Unicast packets stop being transmitted to a particular station, under load, when WPA2 is enabled

Avery Pennarun apenwarr at gmail.com
Sun May 11 18:57:54 PDT 2014


Version: 3.15-rc1 and ath10k-stable-3.11-8 (both via backports to kernel 3.2.26)
Firmware: 10.1.467.2-1

Steps:
- Configure ath10k as AP on channel 149, width 80 MHz, WPA2 encryption
- Connect my 2009 macbook
- Start a ping of 8.8.8.8 in the background from my macbook
- Generate some traffic.  The trigger varies, but running uTorrent or
quickly opening a lot of background tabs in Chrome usually seems to
set it off within a couple of minutes.  iperf and isoping don't seem
to cause any trouble.

Expected:
- ping keeps pinging

Actual:
- tcpdump on the ath10k host shows ICMP requests coming in, and
responses going out.
- tcpdump on the macbook shows ICMP requests going out, but no
responses coming back.
- tcpdump -I (radiotap mode) on the macbook is a little hard to
understand since it's encrypted, but it shows some packets coming out
of the ath10k (broadcasts, I think) but no unicast packets to the
macbook.
- tcpdump on the macbook *does* show broadcast packets arriving.  For
example, ARP requests and "ping -b 192.168.1.255" (my local subnet IP
address) get through.
- Disconnecting and then reconnecting the wifi on my macbook fixes the
problem until it next triggers.
- Other STAs connected to the AP are not affected when the one STA
isn't able to communicate (although each one has the potential to
trigger the problem)

Disabling encryption makes the problem go away permanently.

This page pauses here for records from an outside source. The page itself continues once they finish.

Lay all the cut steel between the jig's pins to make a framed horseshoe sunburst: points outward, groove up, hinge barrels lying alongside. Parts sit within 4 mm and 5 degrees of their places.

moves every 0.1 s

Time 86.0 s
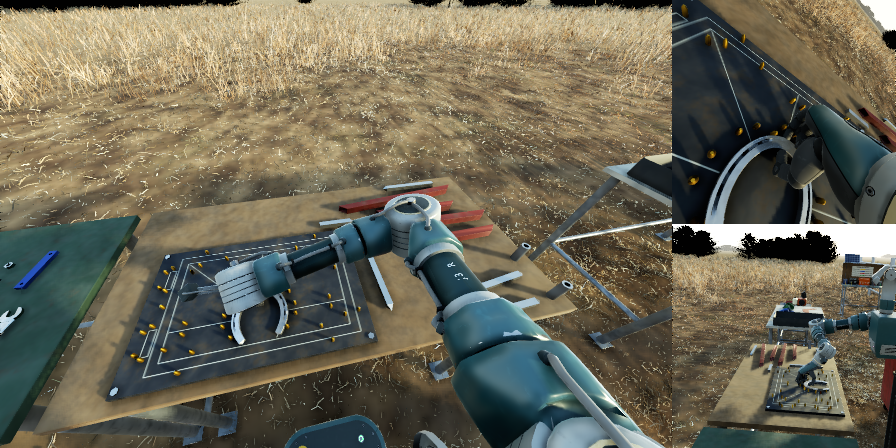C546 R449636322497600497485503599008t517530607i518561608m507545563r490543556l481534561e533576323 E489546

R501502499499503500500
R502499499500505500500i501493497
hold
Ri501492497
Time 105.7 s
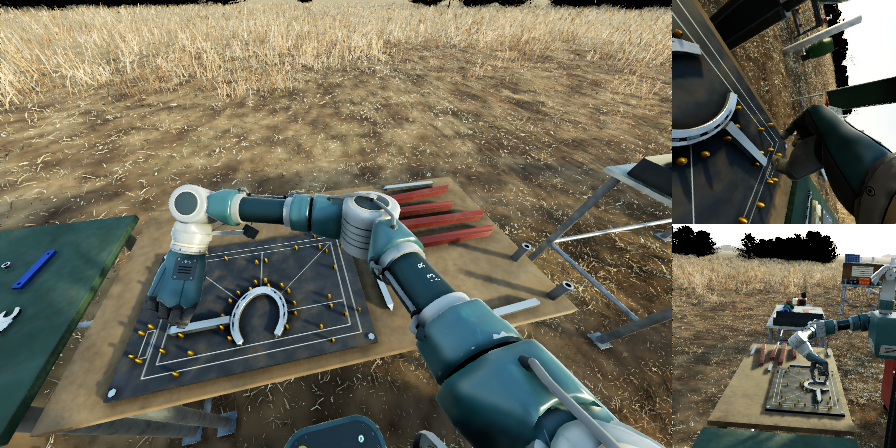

This is pretty quick for me to reproduce, but unfortunately I don't
have any steps to trigger it instantly, nor any command line tools
that seem to make it happen.  (For example I tried multiple parallel
'curl' processes in a loop, and no lock.)

Nothing interesting appears in the dmesg or hostapd logs at the time
of the problem.

This sounds like it could be a problem with crypto session keys, but I
don't understand why it would only be wrong in a single direction.  I
also don't think my keys are rotating this quickly, so this shouldn't
be a key rotation problem (though I don't understand very well how
that works).

It might be my imagination, but it's possible that this triggers more
quickly if my macbook has been connected for a longer period of time
before generating the traffic burst.

Anything I can check to help narrow this down?